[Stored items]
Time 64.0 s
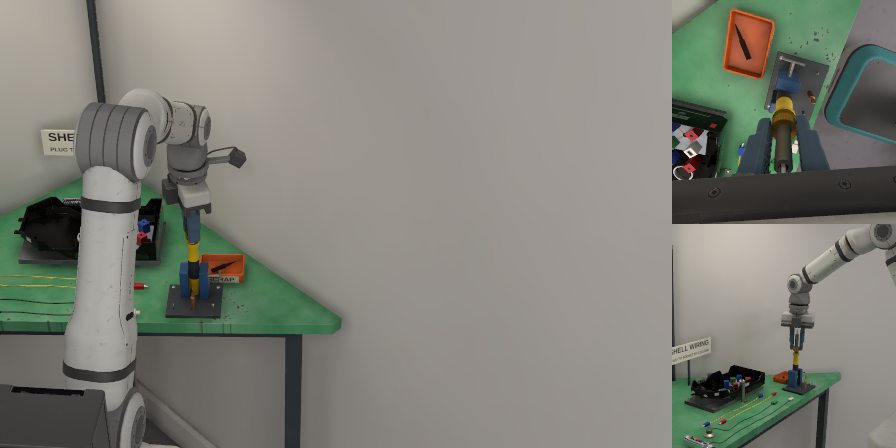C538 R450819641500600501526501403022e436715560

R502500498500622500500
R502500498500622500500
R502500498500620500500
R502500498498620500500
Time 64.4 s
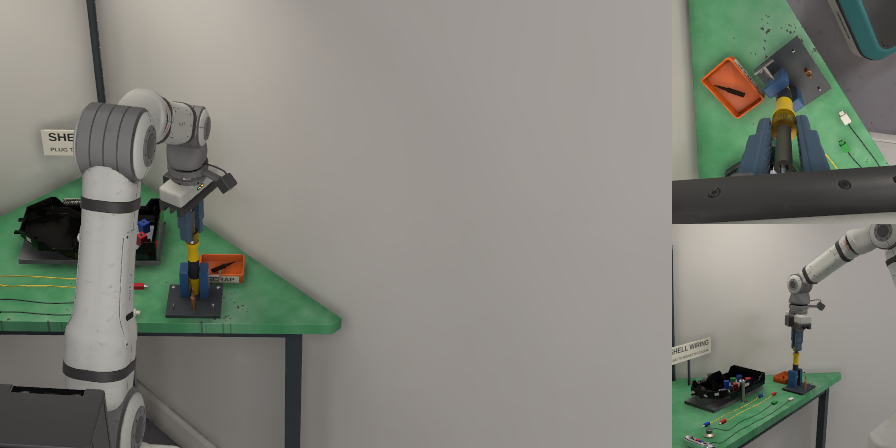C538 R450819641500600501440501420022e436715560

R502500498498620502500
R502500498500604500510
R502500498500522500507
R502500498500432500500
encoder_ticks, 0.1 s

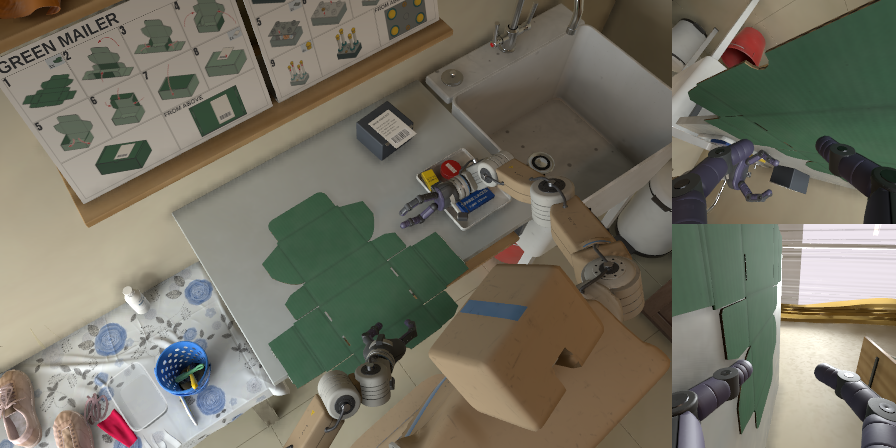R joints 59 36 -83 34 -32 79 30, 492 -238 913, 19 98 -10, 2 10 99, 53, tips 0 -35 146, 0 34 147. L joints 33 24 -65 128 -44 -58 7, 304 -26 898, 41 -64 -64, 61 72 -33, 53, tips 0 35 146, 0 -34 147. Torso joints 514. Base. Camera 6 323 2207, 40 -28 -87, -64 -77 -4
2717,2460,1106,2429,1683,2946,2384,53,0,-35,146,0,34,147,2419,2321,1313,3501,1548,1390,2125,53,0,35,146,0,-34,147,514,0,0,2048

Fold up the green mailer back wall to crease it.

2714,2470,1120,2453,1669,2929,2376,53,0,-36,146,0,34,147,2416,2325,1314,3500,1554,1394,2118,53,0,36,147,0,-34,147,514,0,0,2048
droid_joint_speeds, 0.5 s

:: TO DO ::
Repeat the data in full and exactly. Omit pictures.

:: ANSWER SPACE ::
Time 64.0 s
C538 R450819641500600501526501403022e436715560

R502500498500622500500
R502500498500622500500
R502500498500620500500
R502500498498620500500
Time 64.4 s
C538 R450819641500600501440501420022e436715560

R502500498498620502500
R502500498500604500510
R502500498500522500507
R502500498500432500500
encoder_ticks, 0.1 s

R joints 59 36 -83 34 -32 79 30, 492 -238 913, 19 98 -10, 2 10 99, 53, tips 0 -35 146, 0 34 147. L joints 33 24 -65 128 -44 -58 7, 304 -26 898, 41 -64 -64, 61 72 -33, 53, tips 0 35 146, 0 -34 147. Torso joints 514. Base. Camera 6 323 2207, 40 -28 -87, -64 -77 -4
2717,2460,1106,2429,1683,2946,2384,53,0,-35,146,0,34,147,2419,2321,1313,3501,1548,1390,2125,53,0,35,146,0,-34,147,514,0,0,2048

Fold up the green mailer back wall to crease it.

2714,2470,1120,2453,1669,2929,2376,53,0,-36,146,0,34,147,2416,2325,1314,3500,1554,1394,2118,53,0,36,147,0,-34,147,514,0,0,2048
droid_joint_speeds, 0.5 s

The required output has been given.